Ingestion Pipeline
Document parsing, chunking, and embedding via Celery tasks.
The ingestion pipeline runs as Celery tasks, processing documents asynchronously after upload or URL submission.
File Ingestion
Task: documents.process_document
@shared_task(
max_retries=1,
soft_time_limit=300, # 5 minutes
time_limit=360, # 6 minutes hard limit
acks_late=True,
reject_on_worker_lost=True,
)
def process_document(document_id, processing_task_id=None):Pipeline Steps
1. Download from S3 → temp directory
│
▼
2. Parse document
├─ Docling (primary) → structured output with sections, tables, headings
└─ PyMuPDF (fallback) → plain page-by-page text extraction
│
▼
3. Chunk text
├─ Docling → HierarchicalChunker (max 512 tokens, respects section boundaries)

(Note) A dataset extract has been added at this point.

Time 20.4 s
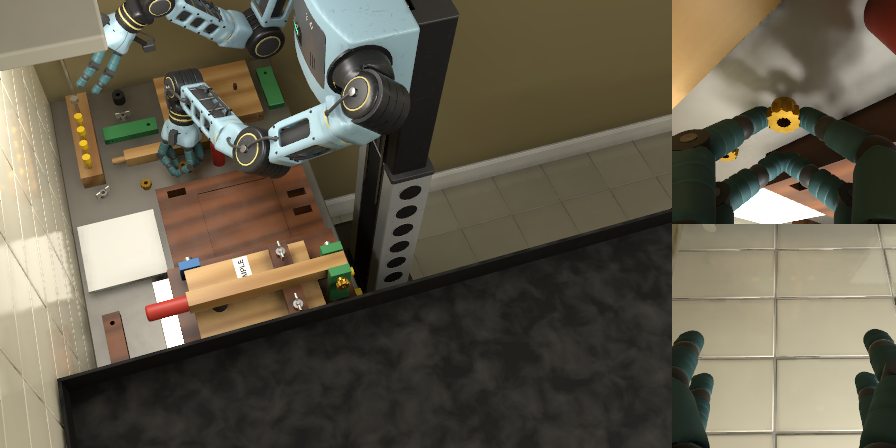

└─ PyMuPDF → RecursiveCharacterTextSplitter (2048 chars, 100 overlap)
│
▼
4. Embed chunks → OpenAI text-embedding-3-small (1536 dimensions)
│
▼
5. Bulk insert DocumentChunk rows
│
▼
6. Update Document status → "ready"Parsing with Docling
Docling is the primary document parser, providing structured output with:
- Section headings and hierarchy
- Table extraction
- Page numbers and bounding boxes
- Element types (paragraph, heading, list, table)
from docling.document_converter import DocumentConverter
converter = DocumentConverter()
result = converter.convert(file_path) # Timeout: 120sIf Docling is unavailable or times out, the pipeline falls back to PyMuPDF for basic page-level text extraction.
Chunking Strategy
With Docling (HierarchicalChunker):
- Respects document structure — never splits mid-table or mid-section
- Max 512 tokens per chunk
- Preserves section headings and page numbers in metadata
With PyMuPDF (RecursiveCharacterTextSplitter):
- Character-based splitting with 100-character overlap
- Chunk size: 2048 characters
- Page numbers tracked per chunk
Each chunk produces:
{
"text": "chunk content...",
"page_number": 3,
"section_heading": "Installation Guide",
"metadata": {"element_type": "paragraph", ...},
"chunk_index": 0
}Embedding
Chunks are embedded in batches of 512 using OpenAI's API:
from langchain_openai import OpenAIEmbeddings
embeddings = OpenAIEmbeddings(
model="text-embedding-3-small",
dimensions=1536
)
vectors = embeddings.embed_documents(texts) # BatchedURL Ingestion
Task: documents.process_url_document
@shared_task(
max_retries=1,
soft_time_limit=120, # 2 minutes
time_limit=180, # 3 minutes hard limit
)
def process_url_document(document_id, processing_task_id=None):Web Pages
Uses Trafilatura for article extraction:
from trafilatura import fetch_url, extract
downloaded = fetch_url(url)
text = extract(downloaded, include_tables=True)Falls back to HTML stripping if Trafilatura yields nothing. Text is chunked with RecursiveCharacterTextSplitter.
YouTube Videos
Extracts transcripts using youtube-transcript-api:
from youtube_transcript_api import YouTubeTranscriptApi
transcript = YouTubeTranscriptApi.get_transcript(video_id)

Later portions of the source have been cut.